Leigh Bailey, director of business development at Bailey's and planner of the watch party, "couldn't be happier" about how the event turned out. She said that based on the success of this event, Bailey's plans to have a finale-watching party at the end of the season. Of all the drinks on the menu, Leigh recommends the house-made mulled wine. She told us just to ask for "the hot wine." It's a really nice alternative to a cider if you're in the mood for a warm, wintry buzz.
Mid-sip of the dill fizz (which was good, allegedly had juniper, dill and elder flower in it, but just tasted like a vodka and tonic to me. Maybe there was a mix-up at the bar? Either that, or the bartender was like, "That shit sounds gross.
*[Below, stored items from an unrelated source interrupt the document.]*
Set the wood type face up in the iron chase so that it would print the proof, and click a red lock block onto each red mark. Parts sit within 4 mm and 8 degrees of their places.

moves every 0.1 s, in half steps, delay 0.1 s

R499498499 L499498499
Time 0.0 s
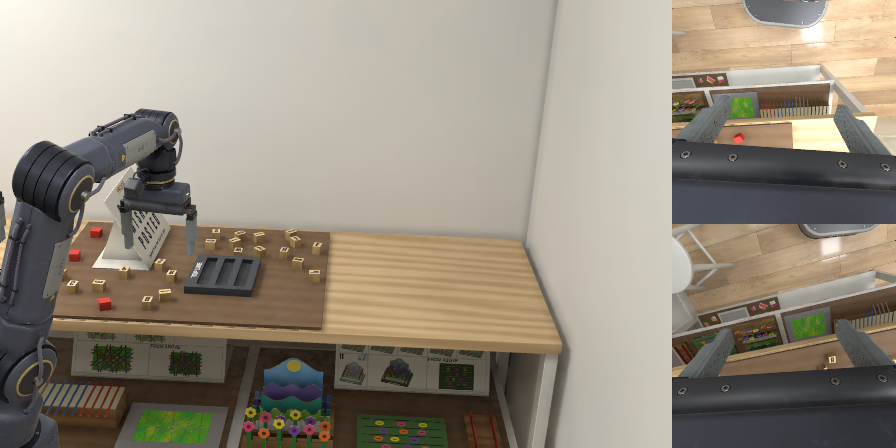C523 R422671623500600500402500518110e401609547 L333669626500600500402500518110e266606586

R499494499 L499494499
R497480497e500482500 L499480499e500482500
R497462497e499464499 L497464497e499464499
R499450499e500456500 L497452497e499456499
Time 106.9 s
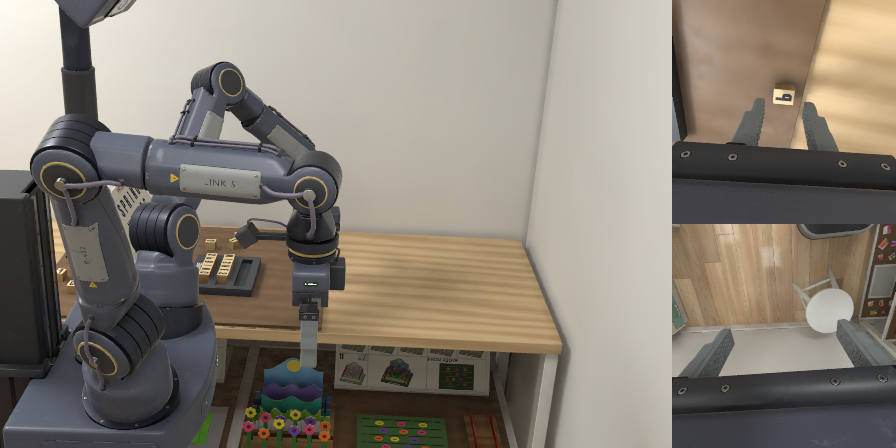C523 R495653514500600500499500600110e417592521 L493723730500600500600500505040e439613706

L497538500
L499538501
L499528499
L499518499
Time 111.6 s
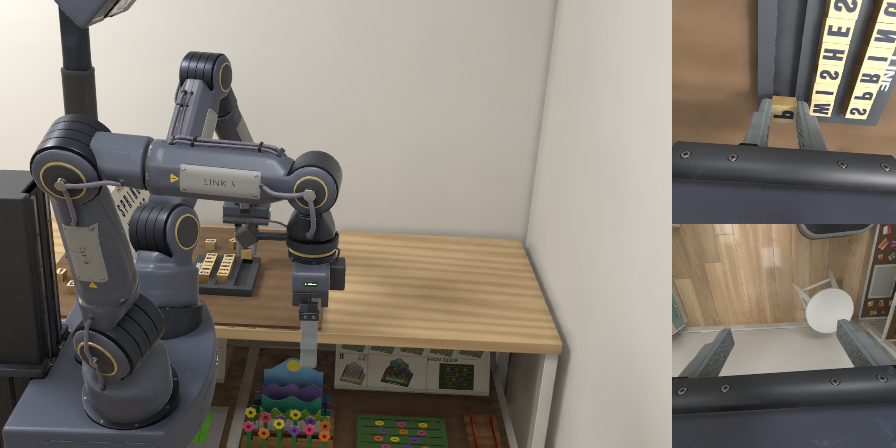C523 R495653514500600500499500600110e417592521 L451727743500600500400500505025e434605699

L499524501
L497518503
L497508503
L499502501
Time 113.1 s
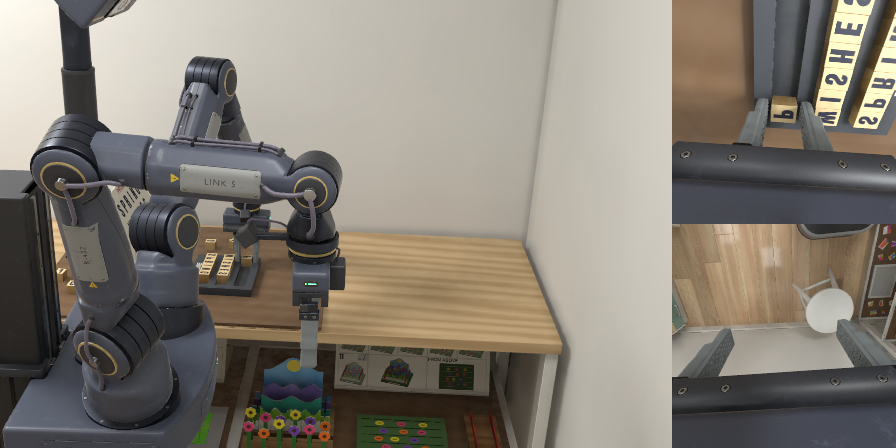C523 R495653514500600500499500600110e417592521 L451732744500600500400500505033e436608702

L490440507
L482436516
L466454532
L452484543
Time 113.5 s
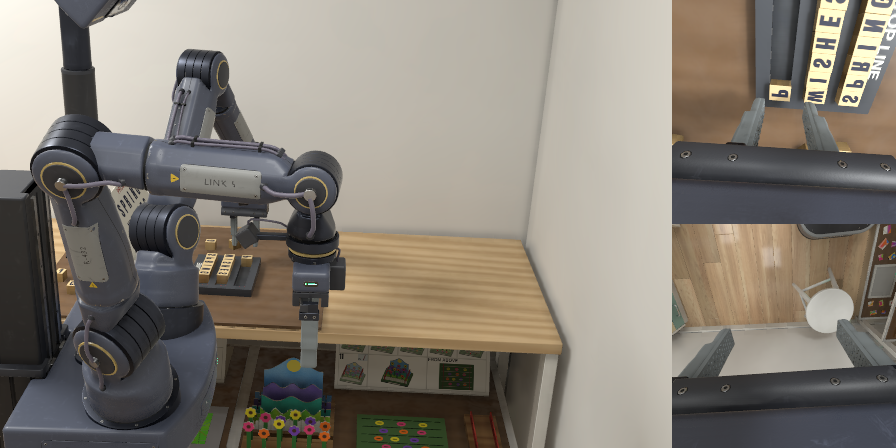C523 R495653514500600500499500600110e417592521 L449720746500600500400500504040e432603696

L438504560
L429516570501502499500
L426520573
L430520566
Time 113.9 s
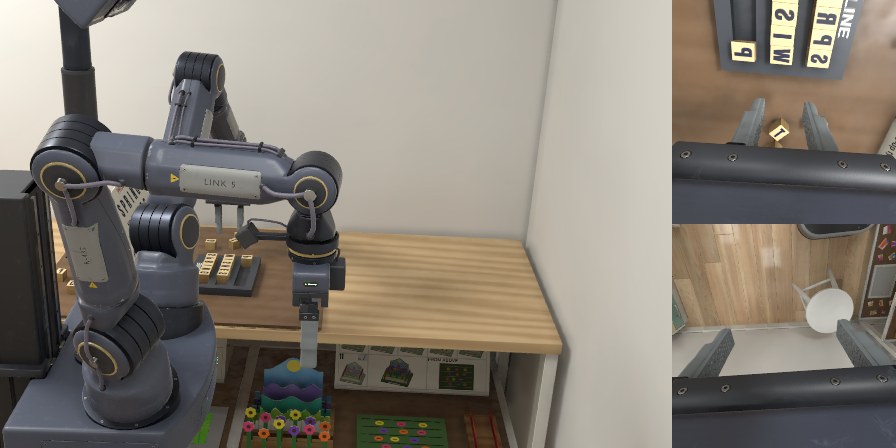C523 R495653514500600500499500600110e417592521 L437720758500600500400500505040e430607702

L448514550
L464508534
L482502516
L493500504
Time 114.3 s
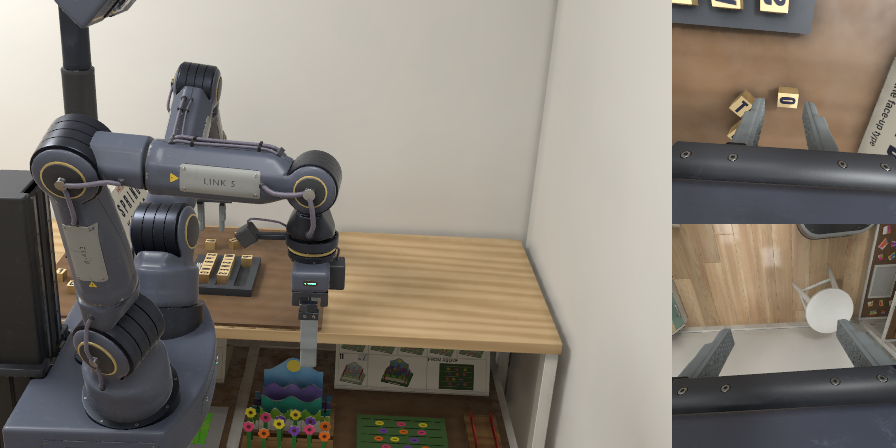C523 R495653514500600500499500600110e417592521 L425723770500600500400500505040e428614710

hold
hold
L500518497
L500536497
I'm making her a vodka tonic instead."), I saw Reality Steve's waxed eyebrows go up all the way across the room, and he cackled as Chantal O'Brien (Steve's prediction for winning the season) slapped the bachelor in the face. "That's her! She wins! I'm 100 percent sure." (He's gotta keep saying he's 100 percent sure because he was wrong last season.)
Tanner Pope (from The Bachelorette Season 5) was also in attendance. "Which one's he?" I asked a fan. "He's the guy from DeAnna's season who barfed getting out of the limo. Yeah. He has a beard now." Some people might call barfing on a reality show embarrassing. I call it bad-ass. It's not like you're going to find real love (hell, you can't even find real tits) on one of these shows, so you might as well find the open bar. Cheers, Tanner. And cheers to you for being less fake-tanned than Reality Steve. It's winter.
Tanner was working the lady-packed room, but nobody worked it as hard as Tyrone. I knew that this chick-centric event would inevitably have a few dudes just there trolling for chicks, but I could never have expected mid-40s Tyrone From India, wearing a suit, telling chicks he works for the CIA and not-so-casually whipping out his cash-filled wallet. (Did he think we were actually whores? Awesome!) Tyrone had many smooth moves, including but not limited to: busting out a digital camera from the '90s to show me pictures of himself with "his friend" Rick Perry, telling me I'm a bobblehead (I think he was negging me) and then inviting me to a threesome after I told him I was married with a kid. I sincerely hope he's the next The Bachelor.
If you're a fan of The Bachelor who's willing to admit that in a public setting, or just a fan of half-priced dinner, you should definitely go to Bailey's for the finale watch party. They served up some seriously tasty food, some fun specialty drinks and a good time. Just be sure to bring your mace in case of a creepy Tyrone-sighting.